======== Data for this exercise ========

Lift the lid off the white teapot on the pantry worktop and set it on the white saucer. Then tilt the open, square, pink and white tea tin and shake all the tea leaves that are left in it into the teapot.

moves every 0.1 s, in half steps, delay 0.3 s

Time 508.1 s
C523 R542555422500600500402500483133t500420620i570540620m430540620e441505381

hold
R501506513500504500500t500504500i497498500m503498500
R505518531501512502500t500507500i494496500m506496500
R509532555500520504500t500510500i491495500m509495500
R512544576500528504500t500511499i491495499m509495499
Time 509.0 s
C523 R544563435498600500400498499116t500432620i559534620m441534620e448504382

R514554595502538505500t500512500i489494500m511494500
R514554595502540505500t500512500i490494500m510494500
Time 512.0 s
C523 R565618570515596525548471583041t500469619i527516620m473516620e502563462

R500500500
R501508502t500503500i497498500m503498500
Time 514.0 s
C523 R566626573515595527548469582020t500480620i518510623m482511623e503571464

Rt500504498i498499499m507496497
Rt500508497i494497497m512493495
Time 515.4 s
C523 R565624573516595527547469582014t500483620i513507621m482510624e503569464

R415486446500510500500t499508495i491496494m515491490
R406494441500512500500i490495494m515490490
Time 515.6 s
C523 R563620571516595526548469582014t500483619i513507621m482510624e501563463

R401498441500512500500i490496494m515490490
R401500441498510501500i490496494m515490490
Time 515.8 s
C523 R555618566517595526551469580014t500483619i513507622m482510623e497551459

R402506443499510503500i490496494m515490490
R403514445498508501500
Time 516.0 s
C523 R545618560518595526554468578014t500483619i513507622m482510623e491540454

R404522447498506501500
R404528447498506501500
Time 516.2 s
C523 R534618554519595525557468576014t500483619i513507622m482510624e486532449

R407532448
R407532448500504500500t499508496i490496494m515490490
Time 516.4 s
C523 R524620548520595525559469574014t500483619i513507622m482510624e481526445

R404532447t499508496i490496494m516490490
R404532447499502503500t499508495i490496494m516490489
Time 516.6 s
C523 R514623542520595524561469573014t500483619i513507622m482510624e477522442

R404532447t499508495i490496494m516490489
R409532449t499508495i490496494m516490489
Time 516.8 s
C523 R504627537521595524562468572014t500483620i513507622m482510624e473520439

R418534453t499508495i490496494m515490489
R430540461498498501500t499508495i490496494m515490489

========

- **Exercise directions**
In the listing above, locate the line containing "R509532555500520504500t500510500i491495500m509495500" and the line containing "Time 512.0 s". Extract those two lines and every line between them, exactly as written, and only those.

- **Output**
R509532555500520504500t500510500i491495500m509495500
R512544576500528504500t500511499i491495499m509495499
Time 509.0 s
C523 R544563435498600500400498499116t500432620i559534620m441534620e448504382

R514554595502538505500t500512500i489494500m511494500
R514554595502540505500t500512500i490494500m510494500
Time 512.0 s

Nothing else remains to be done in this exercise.